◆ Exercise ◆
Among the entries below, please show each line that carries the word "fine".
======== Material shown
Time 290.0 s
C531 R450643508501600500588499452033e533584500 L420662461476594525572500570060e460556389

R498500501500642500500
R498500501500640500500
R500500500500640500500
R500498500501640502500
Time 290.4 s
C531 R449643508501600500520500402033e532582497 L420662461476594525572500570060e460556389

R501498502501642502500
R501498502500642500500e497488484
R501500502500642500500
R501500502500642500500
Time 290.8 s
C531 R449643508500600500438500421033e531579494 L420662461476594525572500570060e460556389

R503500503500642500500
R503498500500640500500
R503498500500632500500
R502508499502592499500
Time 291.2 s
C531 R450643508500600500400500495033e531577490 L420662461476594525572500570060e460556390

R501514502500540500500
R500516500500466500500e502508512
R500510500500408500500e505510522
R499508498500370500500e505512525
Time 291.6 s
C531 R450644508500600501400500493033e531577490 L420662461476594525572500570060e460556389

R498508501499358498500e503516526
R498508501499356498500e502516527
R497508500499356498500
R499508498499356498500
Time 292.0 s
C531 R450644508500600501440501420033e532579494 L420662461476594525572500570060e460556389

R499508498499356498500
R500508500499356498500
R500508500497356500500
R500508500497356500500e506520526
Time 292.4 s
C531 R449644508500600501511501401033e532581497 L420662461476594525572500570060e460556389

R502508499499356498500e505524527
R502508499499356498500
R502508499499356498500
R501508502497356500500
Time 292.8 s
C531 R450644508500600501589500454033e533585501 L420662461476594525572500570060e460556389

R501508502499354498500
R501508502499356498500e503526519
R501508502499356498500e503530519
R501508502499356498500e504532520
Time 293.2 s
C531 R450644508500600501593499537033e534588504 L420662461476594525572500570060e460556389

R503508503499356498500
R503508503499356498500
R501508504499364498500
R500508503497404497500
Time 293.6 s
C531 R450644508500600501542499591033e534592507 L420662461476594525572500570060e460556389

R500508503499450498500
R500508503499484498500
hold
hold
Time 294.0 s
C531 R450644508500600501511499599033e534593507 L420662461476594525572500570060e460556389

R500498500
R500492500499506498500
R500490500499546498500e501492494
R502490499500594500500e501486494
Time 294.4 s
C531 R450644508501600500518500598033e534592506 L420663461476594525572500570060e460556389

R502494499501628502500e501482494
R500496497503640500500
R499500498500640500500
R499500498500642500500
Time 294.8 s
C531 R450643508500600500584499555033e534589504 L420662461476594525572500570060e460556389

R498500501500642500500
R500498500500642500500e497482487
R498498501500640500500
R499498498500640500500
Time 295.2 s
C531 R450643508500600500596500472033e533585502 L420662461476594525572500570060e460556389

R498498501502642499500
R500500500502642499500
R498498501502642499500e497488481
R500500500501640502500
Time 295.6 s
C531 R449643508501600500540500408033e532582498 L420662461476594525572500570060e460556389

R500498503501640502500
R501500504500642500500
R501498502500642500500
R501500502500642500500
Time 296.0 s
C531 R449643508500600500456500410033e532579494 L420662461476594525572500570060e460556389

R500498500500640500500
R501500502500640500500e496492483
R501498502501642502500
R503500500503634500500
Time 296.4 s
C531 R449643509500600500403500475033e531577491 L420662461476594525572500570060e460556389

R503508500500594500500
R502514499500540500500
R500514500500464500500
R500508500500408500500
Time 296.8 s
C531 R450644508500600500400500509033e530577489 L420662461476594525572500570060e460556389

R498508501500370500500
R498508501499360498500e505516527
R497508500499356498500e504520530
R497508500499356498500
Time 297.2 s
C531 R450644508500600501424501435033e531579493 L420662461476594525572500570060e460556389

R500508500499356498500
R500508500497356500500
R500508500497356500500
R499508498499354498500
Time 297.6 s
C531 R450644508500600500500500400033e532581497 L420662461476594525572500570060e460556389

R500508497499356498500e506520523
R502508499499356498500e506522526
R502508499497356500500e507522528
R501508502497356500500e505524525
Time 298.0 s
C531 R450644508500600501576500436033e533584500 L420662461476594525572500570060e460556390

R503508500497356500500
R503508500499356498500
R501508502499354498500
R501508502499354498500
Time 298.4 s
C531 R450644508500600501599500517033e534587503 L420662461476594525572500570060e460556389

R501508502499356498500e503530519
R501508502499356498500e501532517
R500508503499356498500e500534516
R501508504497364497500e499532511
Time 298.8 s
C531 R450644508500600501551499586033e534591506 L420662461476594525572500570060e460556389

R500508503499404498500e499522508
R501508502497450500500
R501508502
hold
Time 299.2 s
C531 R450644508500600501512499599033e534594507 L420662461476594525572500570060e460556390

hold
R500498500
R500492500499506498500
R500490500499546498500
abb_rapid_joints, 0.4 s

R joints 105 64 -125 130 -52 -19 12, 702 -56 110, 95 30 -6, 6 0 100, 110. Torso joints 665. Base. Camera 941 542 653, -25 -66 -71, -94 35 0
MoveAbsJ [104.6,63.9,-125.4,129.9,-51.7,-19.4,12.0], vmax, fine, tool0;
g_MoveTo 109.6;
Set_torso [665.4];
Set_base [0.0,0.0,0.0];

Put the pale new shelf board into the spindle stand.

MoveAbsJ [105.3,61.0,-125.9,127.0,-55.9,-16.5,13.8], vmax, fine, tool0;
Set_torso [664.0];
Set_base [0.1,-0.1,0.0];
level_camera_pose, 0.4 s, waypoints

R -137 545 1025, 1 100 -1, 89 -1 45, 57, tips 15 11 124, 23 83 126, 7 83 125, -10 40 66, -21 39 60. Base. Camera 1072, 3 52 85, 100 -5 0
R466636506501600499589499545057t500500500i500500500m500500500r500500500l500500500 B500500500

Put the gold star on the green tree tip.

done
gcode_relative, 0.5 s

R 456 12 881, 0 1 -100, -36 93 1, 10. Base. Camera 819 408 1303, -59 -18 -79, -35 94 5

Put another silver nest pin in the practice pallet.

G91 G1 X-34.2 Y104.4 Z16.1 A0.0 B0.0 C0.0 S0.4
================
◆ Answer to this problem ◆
MoveAbsJ [104.6,63.9,-125.4,129.9,-51.7,-19.4,12.0], vmax, fine, tool0;
MoveAbsJ [105.3,61.0,-125.9,127.0,-55.9,-16.5,13.8], vmax, fine, tool0;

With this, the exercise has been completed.